Divide using synthetic division $$ ( 3x^{3}-12x^{2}+16x-12 ) \div ( x-2 ) $$
Answer
The synthetic division table is:
$$ \begin{array}{c|rrrr}2&3&-12&16&-12\\& & 6& -12& \color{black}{8} \\ \hline &\color{blue}{3}&\color{blue}{-6}&\color{blue}{4}&\color{orangered}{-4} \end{array} $$The solution is:
$$ \frac{ 3x^{3}-12x^{2}+16x-12 }{ x-2 } = \color{blue}{3x^{2}-6x+4} \color{red}{~-~} \frac{ \color{red}{ 4 } }{ x-2 } $$Explanation
Step 1 : Write down the coefficients of the dividend into division table. Put the zero from $ x -2 = 0 $ ( $ x = \color{blue}{ 2 } $ ) at the left.

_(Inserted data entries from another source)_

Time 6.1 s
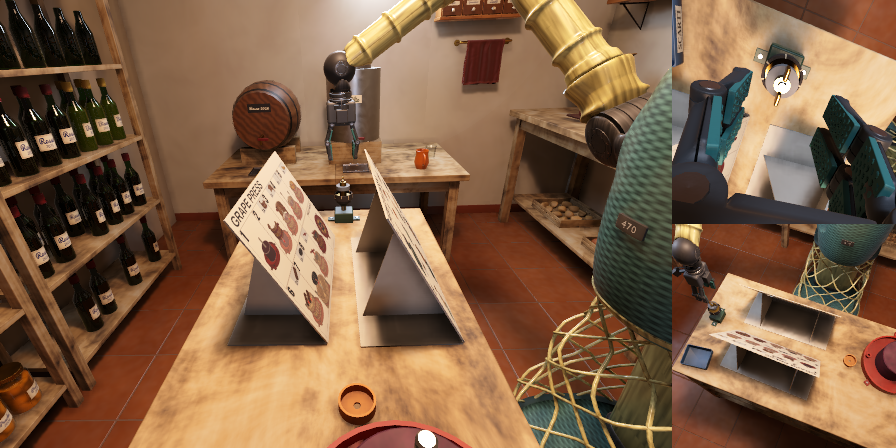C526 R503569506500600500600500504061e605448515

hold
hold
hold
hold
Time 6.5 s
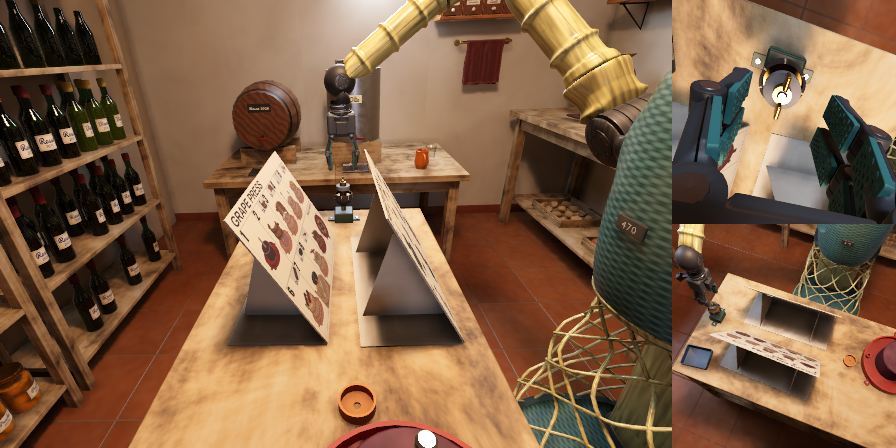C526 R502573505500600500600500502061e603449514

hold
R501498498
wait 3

$$ \begin{array}{c|rrrr}\color{blue}{2}&3&-12&16&-12\\& & & & \\ \hline &&&& \end{array} $$Step 1 : Bring down the leading coefficient to the bottom row.
$$ \begin{array}{c|rrrr}2&\color{orangered}{ 3 }&-12&16&-12\\& & & & \\ \hline &\color{orangered}{3}&&& \end{array} $$Step 2 : Multiply by the number on the left, and carry the result into the next column: $ \color{blue}{ 2 } \cdot \color{blue}{ 3 } = \color{blue}{ 6 } $.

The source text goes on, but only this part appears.